REMEMBERING LEE REMICK
ARTICLES

LEE REMICK LONGING TO
BROADEN HER ROLES

by Vernon Scott
The Patriot Ledger
November 26, 1984


Within the breast of every snow goddess seethes the raging passions of a tigress, says snow goddess Lee Remick.

Remick is a member of that sorority of movie stars whose demeanor is impeccably ladylike, aloof, unattainable and everlastingly cool.

She is one of the last of such screen aristocrats, a line that included Greta Garbo, Norma Shearer, Grace Kelly, Audrey Hepburn and Julie Andrews.
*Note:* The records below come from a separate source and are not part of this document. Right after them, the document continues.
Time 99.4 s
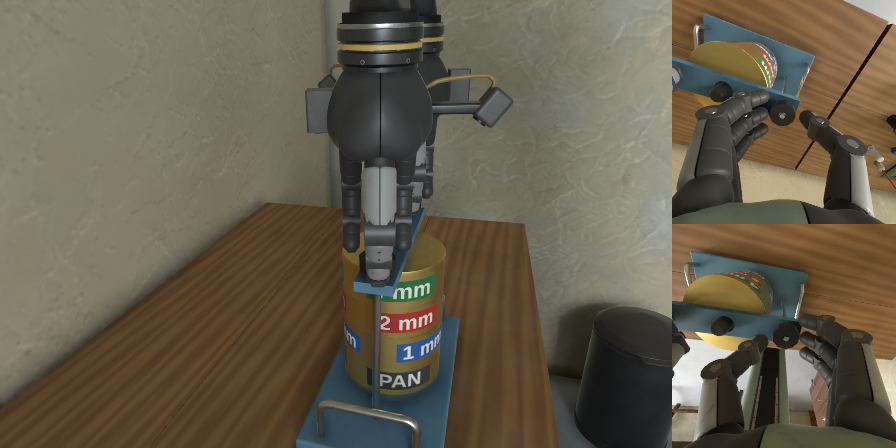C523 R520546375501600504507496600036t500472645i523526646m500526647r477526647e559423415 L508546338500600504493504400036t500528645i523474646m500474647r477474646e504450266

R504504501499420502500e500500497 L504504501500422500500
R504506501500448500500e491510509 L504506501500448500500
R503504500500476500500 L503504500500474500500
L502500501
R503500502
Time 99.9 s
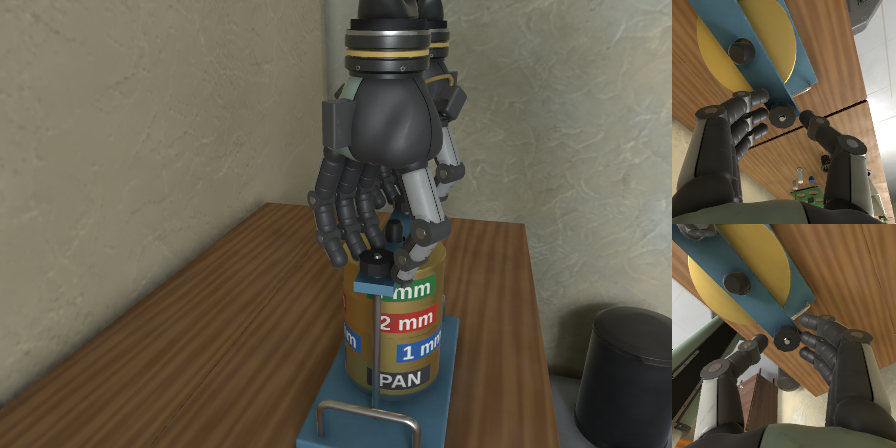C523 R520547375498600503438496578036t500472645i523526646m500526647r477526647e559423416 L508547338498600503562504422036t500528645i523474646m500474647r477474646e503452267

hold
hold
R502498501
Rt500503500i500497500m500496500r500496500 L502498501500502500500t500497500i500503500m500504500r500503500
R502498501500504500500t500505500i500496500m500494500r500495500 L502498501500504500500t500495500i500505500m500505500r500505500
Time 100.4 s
A veteran of some 50 feature films and TV movies, Lee stars tonight in the movie Rear View Mirror, playing a kidnap victim.
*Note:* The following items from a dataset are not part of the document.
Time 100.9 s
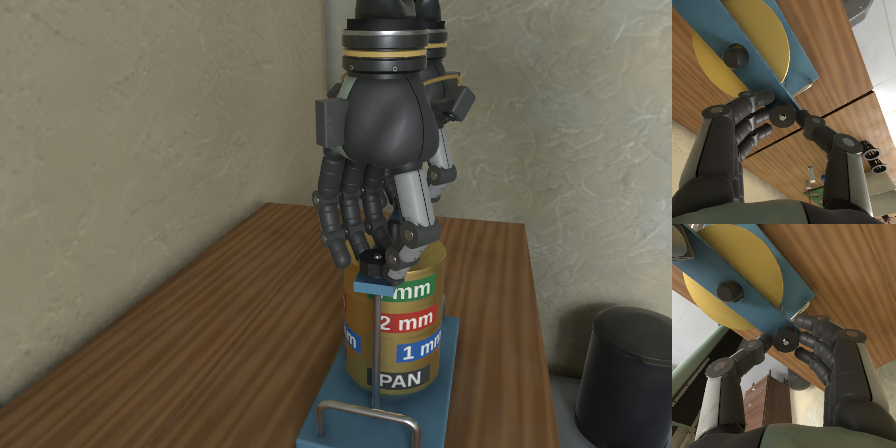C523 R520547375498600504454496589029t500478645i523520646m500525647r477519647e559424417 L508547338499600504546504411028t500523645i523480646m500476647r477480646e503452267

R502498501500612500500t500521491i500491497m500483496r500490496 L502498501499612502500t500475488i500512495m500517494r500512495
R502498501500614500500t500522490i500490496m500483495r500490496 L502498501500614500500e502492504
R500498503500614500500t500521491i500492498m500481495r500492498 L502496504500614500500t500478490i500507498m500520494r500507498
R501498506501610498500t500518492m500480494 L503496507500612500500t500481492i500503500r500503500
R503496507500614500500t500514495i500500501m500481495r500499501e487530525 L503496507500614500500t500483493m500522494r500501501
Once more she will be seen as a well-bred woman in peril, a role with which she is thoroughly familiar.

“I’ve never really had an opportunity to play down and dirty,” Lee said, radiating a smile. “I’d love to play a part like that. But no one ever asks.”

Her physical appearance strongly suggests Lee is prim and proper. She spent a decade in London with her English husband, William Gowans, which served to heighten her aura of hauteur.
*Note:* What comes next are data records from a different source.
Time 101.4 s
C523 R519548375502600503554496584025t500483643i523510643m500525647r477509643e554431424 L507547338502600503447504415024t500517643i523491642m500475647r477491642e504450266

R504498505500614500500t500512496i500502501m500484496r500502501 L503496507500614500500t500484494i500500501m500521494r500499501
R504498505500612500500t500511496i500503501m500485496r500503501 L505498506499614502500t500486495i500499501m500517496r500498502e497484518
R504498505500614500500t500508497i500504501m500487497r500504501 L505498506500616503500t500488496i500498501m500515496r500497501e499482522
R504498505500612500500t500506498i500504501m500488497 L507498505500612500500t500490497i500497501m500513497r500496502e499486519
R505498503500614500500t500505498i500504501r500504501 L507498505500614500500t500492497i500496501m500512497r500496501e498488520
Remick acknowledged in an interview that she is cast in the same roles that befell Kelly, Shearer and Hepburn. Then she added with a twinkle, “None of us has overdeveloped bosoms, which, I gather, also is a hallmark of a certain class of women.”

Rarely has a bead of perspiration appeared on her lovely brow. Nor has she been cast in parts that fall to Sissy Spacek or, say, Rita Moreno.

“You can‘t tell a woman’s character by the way she looks,” Lee said. “It’s what’s underneath that counts. The so-called snow princesses can be exploding volcanoes below the surface…I don’t believe the cover says a great deal about the contents.

“Tall, aristocratic, glacial women are boring to play. I’d really love to play someone a little bit trashy. When I’m cast as a nymphomaniac – as I was in The Detective with Frank Sinatra – she is usually high class.

“And I’ve played some elegant bitches, but they’re quite different from trashy bitches.

“The role I’d most like to play is Jean Harris, who ran the private school for girls and who was convicted of killing Dr. Hy Tarnower. She fascinates me because she was everything she didn’t seem to be.

“Jean Harris is an intelligent, disciplined woman with strong views. But underneath it all she was a woman driven by her passion for a man, which proves again women should never be judged by appearances.”